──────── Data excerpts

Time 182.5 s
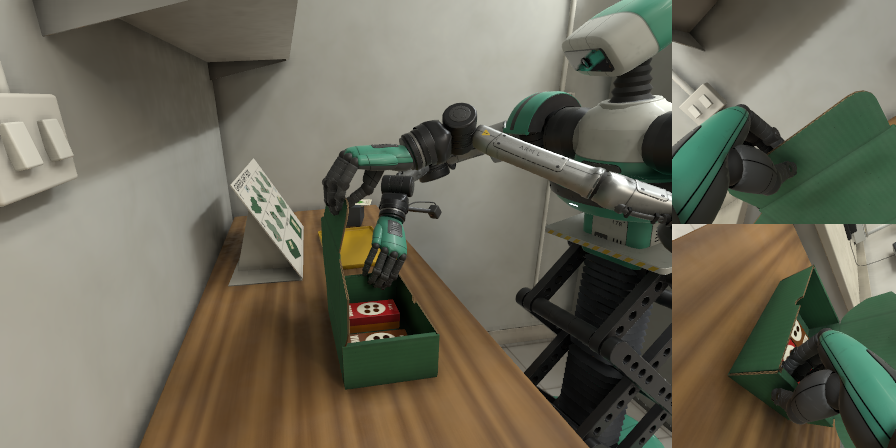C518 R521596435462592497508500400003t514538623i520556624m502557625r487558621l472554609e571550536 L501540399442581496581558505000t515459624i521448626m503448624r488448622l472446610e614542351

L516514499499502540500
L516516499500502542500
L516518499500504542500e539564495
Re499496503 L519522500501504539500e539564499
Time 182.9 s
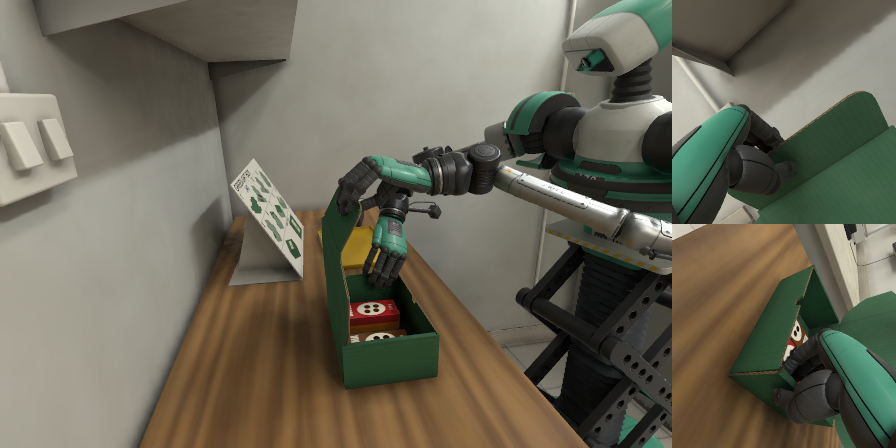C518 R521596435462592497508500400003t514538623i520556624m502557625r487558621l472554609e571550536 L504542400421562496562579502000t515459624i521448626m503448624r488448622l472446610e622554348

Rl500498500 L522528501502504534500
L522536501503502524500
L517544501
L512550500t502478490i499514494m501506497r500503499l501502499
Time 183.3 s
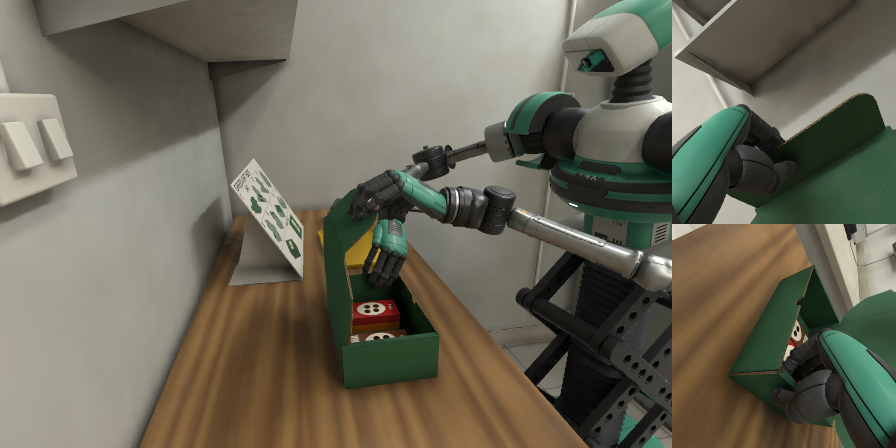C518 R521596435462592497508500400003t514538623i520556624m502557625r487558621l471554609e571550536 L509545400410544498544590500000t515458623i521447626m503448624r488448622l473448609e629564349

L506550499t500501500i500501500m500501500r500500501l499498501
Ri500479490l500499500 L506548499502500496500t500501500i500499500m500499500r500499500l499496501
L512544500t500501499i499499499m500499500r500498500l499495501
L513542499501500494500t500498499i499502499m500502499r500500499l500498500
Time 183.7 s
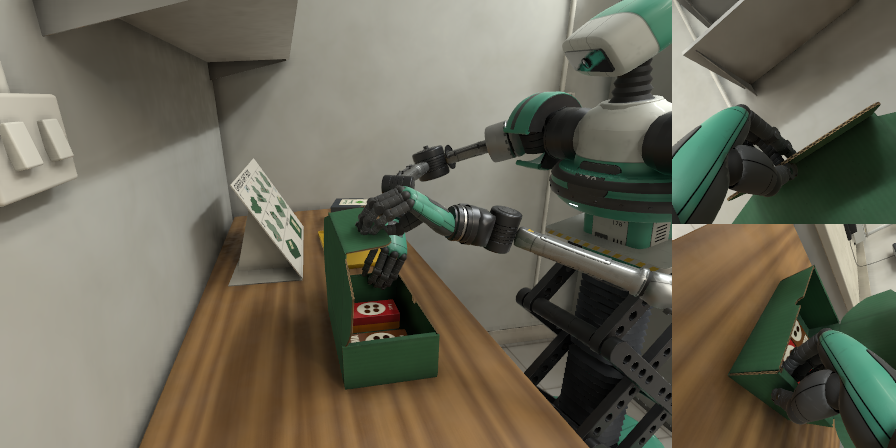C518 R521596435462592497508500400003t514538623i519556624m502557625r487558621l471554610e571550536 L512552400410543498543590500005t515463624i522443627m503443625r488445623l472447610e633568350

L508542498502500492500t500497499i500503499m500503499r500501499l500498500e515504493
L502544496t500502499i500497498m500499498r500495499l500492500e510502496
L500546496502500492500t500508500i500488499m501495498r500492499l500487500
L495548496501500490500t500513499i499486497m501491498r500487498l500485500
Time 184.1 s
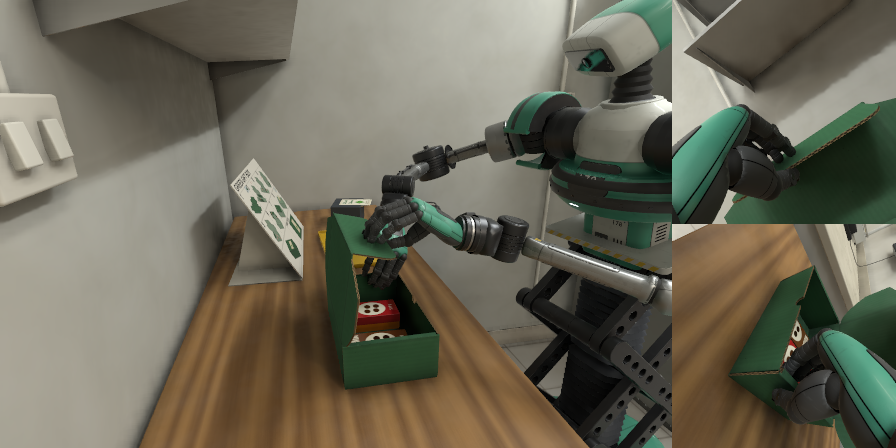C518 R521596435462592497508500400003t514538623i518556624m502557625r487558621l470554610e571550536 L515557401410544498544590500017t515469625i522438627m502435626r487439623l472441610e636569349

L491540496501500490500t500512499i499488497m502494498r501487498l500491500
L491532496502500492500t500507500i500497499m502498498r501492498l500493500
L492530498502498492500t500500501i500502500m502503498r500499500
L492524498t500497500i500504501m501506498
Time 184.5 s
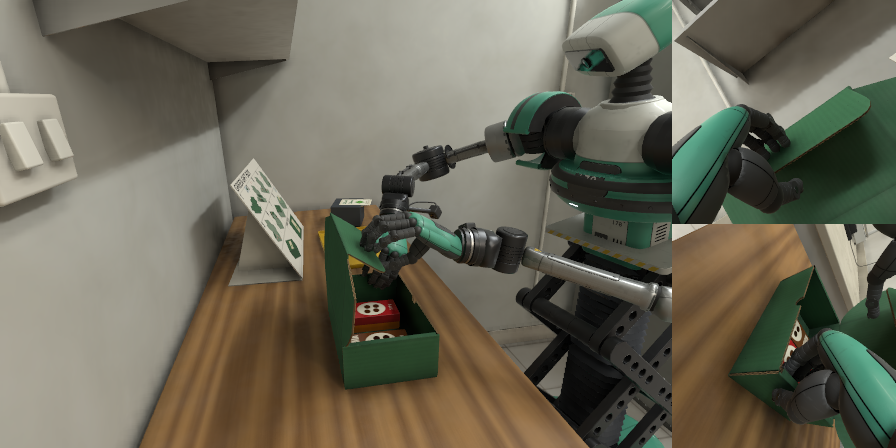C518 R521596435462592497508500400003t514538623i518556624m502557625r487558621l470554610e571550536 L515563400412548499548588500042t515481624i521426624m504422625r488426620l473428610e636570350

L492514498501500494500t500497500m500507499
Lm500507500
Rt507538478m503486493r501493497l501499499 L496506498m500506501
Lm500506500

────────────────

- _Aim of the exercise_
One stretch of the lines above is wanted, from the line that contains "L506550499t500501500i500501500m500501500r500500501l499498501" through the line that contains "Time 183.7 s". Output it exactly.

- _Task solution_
L506550499t500501500i500501500m500501500r500500501l499498501
Ri500479490l500499500 L506548499502500496500t500501500i500499500m500499500r500499500l499496501
L512544500t500501499i499499499m500499500r500498500l499495501
L513542499501500494500t500498499i499502499m500502499r500500499l500498500
Time 183.7 s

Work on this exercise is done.